Les frais de justice devraient en principe être supportés par la recourante qui succombe (art. 49 al. 1 LPA-VD). Dès lors qu'elle a été dispensée de l'avance de frais et mise au bénéfice de l'assistance judiciaire par décision du 16 octobre 2023, les frais judiciaires, arrêtés à 600 fr., seront toutefois laissés à la charge de l'Etat (art. 122 al. 1 let. b du code de procédure civile du 19 décembre 2008 [CPC; RS 272], applicable par renvoi de l'art. 18 al. 5 LPA-VD). Vu l'issue du litige, il n'y a pas lieu d'allouer des dépens (art. 55 al. 1 LPA-VD a contrario).
Il convient encore de statuer sur l'indemnité due à l'avocat d'office de la recourante (art. 18 al. 5 LPA-VD, art. 39 al. 5 du code du 12 janvier 2010 de droit privé judiciaire vaudois [CDPJ; BLV 121.02] et art. 2 al. 4 du règlement du 7 décembre 2010 sur l'assistance judiciaire en matière civile [RAJ; BLV 211.02.3]). L'avocat qui procède au bénéfice de l'assistance judiciaire peut prétendre à une rémunération au tarif horaire de 180 fr. (art. 2 al. 1 let. a RAJ applicable par renvoi de l'art. 18 al. 5 LPA-VD), ainsi qu'au remboursement de ses débours fixés forfaitairement à 5% du défraiement hors taxe en première instance judiciaire (cf. art. 3bis al. 1 RAJ).
En l'occurrence, compte tenu de la liste des opérations produite le 16 août 2024, l'indemnité de Me Yann Jaillet, conseil d'office, est arrêtée à 1'283 fr. pour les opérations effectuées en 2023, soit 1'134 fr. d'honoraires (6 heures et 18 minutes x 180 fr.) et 56.70 fr. de débours (1'134 fr. x 5%), plus 91.70 fr. de TVA ([1'134 fr. + 56.70 fr.] x 7.7 %). Pour les opérations effectuées en 2024, son indemnité s'élève à 256 fr., soit 225 fr. d'honoraires (1 heure et 15 minutes x 180 fr.), à quoi s'ajoutent les débours par 11.25 fr. (225 fr. x 5%), plus 19.15 fr. de TVA ([225 fr. + 11.25 fr.] x 8.1%). L'indemnité d'office est donc arrêtée au total à 1'539 fr.
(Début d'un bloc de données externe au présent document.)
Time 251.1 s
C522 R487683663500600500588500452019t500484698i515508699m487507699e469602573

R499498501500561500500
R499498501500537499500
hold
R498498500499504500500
L'indemnité de conseil d'office et les frais de justice sont provisoirement supportés par le canton, la recourante étant rendue attentive au fait qu'elle est tenue de rembourser le montant ainsi avancé dès qu'elle sera en mesure de le faire (art. 122 al. 1 let. a et 123 al. 1 CPC, par renvoi de l'art. 18 al. 5 LPA-VD). Il incombe à la Direction générale des affaires institutionnelles et des communes (DGAIC) de fixer les modalités de ce remboursement (art. 5 RAJ), en tenant compte des versements opérés durant la procédure.
Par ces motifs
la Cour de droit administratif et public
du Tribunal cantonal
arrête:
I. Le recours est rejeté.
II. La décision sur opposition du Service de la population du 4 juillet 2023 est confirmée.
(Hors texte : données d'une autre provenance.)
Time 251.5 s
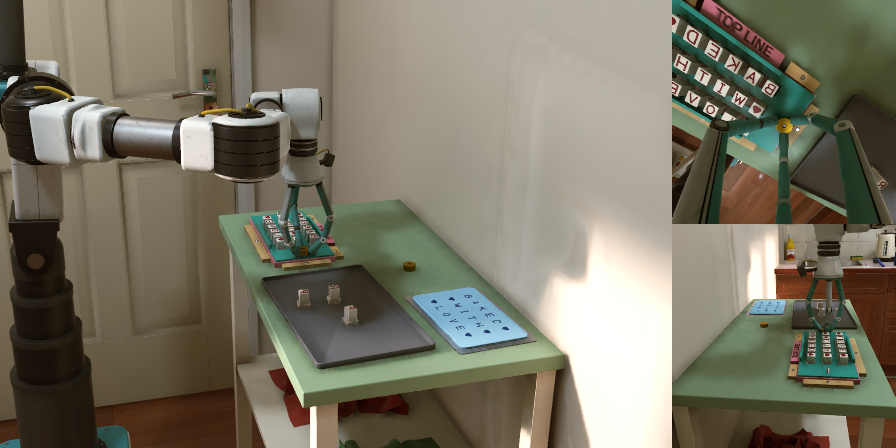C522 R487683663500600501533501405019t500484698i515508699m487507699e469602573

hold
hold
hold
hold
III. L'émolument judiciaire, arrêté à 600 (six cents) francs, est laissé provisoirement à la charge de l'Etat.
IV. L'indemnité de conseil d'office de Me Yann Jaillet est arrêtée à 1'539 (mille cinq cent trente-neuf) francs, débours et TVA compris.
V. Le bénéficiaire de l'assistance judiciaire est, dans la mesure de l’art. 123 CPC, applicable par renvoi de l'art. 18 al. 5 LPA-VD, tenu au remboursement des frais de justice et de l’indemnité du conseil d’office mis à la charge de l’Etat.
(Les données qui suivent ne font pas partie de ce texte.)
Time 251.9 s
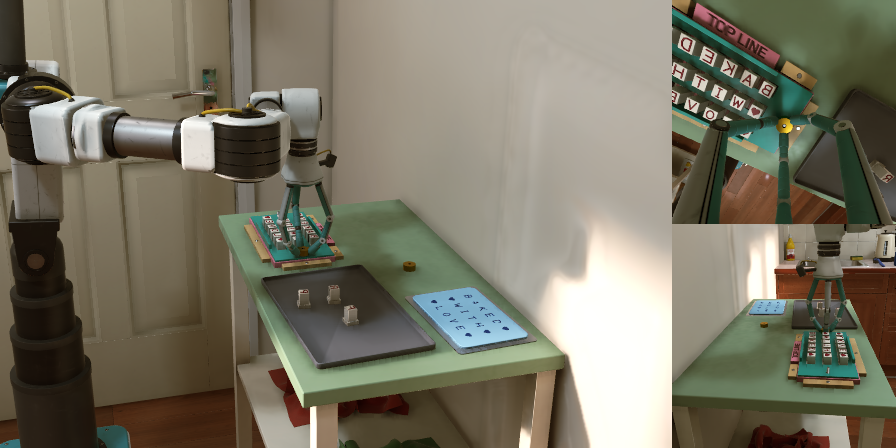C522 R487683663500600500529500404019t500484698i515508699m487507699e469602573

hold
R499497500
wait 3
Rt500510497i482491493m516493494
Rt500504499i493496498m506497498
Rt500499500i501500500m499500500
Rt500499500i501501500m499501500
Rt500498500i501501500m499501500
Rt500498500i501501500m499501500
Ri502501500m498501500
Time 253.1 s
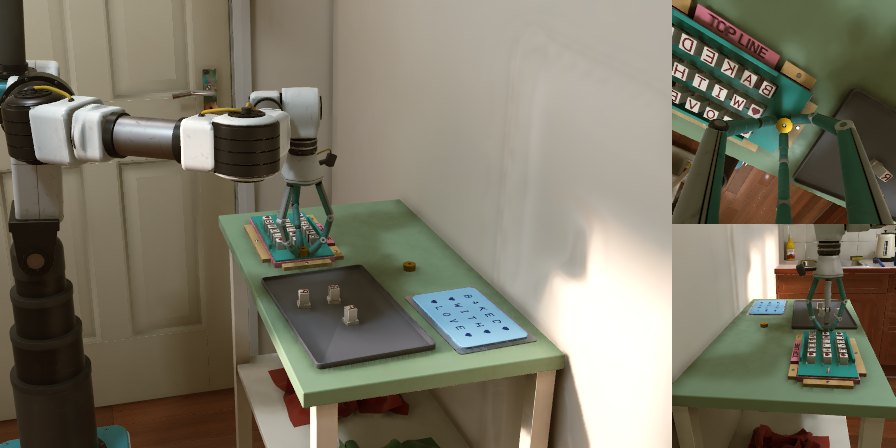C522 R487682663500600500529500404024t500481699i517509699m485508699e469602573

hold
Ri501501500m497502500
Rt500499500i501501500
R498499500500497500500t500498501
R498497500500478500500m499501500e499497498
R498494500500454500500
VI. Il n'est pas alloué de dépens.
Lausanne, le 20 août 2024
Le président: La greffière:
Le présent arrêt est communiqué aux destinataires de l'avis d'envoi ci-joint, ainsi qu'au Secrétariat d'Etat aux migrations (SEM)
Il peut faire l'objet, dans les trente jours suivant sa notification, d'un recours au Tribunal fédéral (Tribunal fédéral suisse, 1000 Lausanne 14). Le recours en matière de droit public s'exerce aux conditions des articles 82 ss de la loi du 17 juin 2005 sur le Tribunal fédéral (LTF - RS 173.110), le recours constitutionnel subsidiaire à celles des articles 113 ss LTF. Le mémoire de recours doit être rédigé dans une langue officielle, indiquer les conclusions, les motifs et les moyens de preuve, et être signé. Les motifs doivent exposer succinctement en quoi l’acte attaqué viole le droit. Les pièces invoquées comme moyens de preuve doivent être jointes au mémoire, pour autant qu’elles soient en mains de la partie; il en va de même de la décision attaquée.